System Architecture Guidance
Designing a Secure System Architecture for Sensitive Data
This prompt helps engineering teams create a secure system architecture for applications that handle sensitive data, such as personal information or payment details. It focuses on implementing encryption, access control, and compliance with industry standards to protect data integrity and privacy.
Responsible:
Engineering/IT
Accountable, Informed or Consulted:
Engineering
THE PREP
Creating effective prompts involves tailoring them with detailed, relevant information and uploading documents that provide the best context. Prompts act as a framework to guide the response, but specificity and customization ensure the most accurate and helpful results. Use these prep tips to get the most out of this prompt:
Define the types of sensitive data being processed and relevant compliance requirements.

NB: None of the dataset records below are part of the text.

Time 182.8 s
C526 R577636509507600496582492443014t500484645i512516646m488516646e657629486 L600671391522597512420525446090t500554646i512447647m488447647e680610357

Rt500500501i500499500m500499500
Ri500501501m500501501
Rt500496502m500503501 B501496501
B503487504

Gather current security practices, including encryption and access control policies.
Review the potential attack surface and identify high-risk areas for extra protection.
THE PROMPT
Help design a secure system architecture for [specific application] to handle sensitive data, such as [e.g., personal information, financial data]. Focus on:
Data Encryption: Recommending measures, such as, ‘Implement encryption for data at rest and in transit using industry standards like AES-256 and TLS 1.3.’

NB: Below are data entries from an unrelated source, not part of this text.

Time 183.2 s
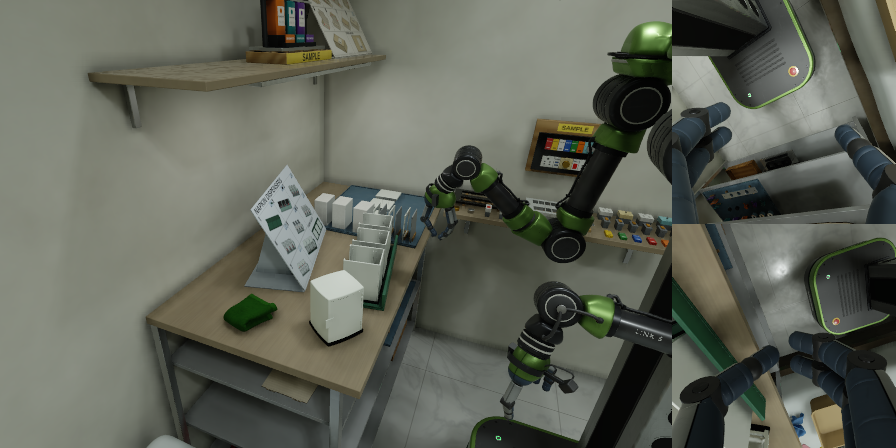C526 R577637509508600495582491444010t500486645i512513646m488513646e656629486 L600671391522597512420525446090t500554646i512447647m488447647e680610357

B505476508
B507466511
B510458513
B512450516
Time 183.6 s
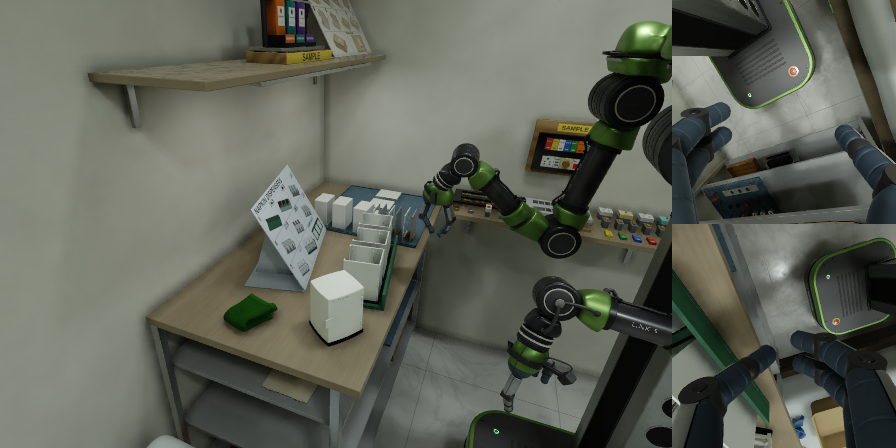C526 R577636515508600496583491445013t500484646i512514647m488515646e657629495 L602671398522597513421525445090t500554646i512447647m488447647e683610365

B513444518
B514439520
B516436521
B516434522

Access Control: Suggesting role-based strategies, like, ‘Define strict role-based access controls (RBAC) and use multi-factor authentication (MFA) to limit access to sensitive systems.’

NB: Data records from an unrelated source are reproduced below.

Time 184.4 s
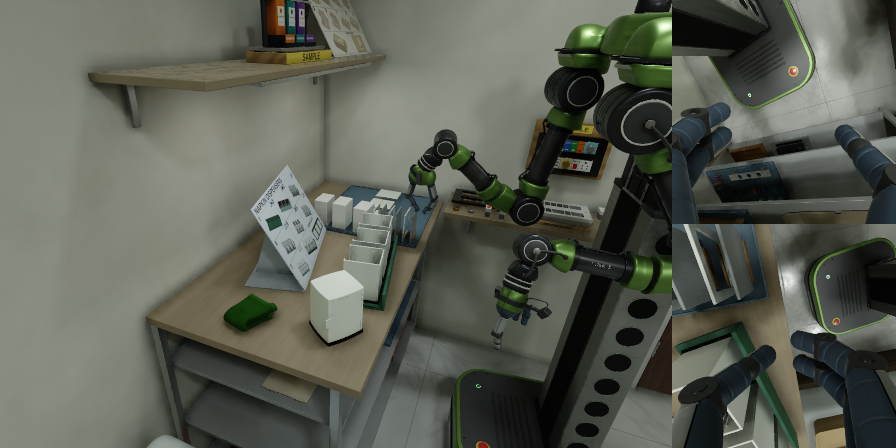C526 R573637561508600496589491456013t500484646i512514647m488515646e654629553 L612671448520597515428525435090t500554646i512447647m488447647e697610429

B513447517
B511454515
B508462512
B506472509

Data Segmentation: Proposing separation techniques, such as, ‘Segment sensitive data from general data by using isolated databases or secure data lakes.’
Audit and Monitoring: Including oversight measures, such as, ‘Integrate monitoring tools like Splunk or AWS CloudTrail to log access and detect unauthorized activity.’
Compliance Alignment: Recommending adherence to standards, such as, ‘Ensure the architecture complies with GDPR, PCI DSS, or HIPAA as applicable to the type of data being handled.’
Provide a comprehensive architecture plan that ensures data security and compliance with applicable regulations while maintaining system performance. If additional details about data sensitivity or expected traffic are needed, ask clarifying questions to refine the architecture.
Bonus Add-On Prompts
Propose strategies for securely managing encryption keys using tools like AWS KMS or HashiCorp Vault.
Suggest methods for implementing zero-trust architecture principles in the system design.
Highlight techniques for incorporating regular penetration testing into the system’s security lifecycle.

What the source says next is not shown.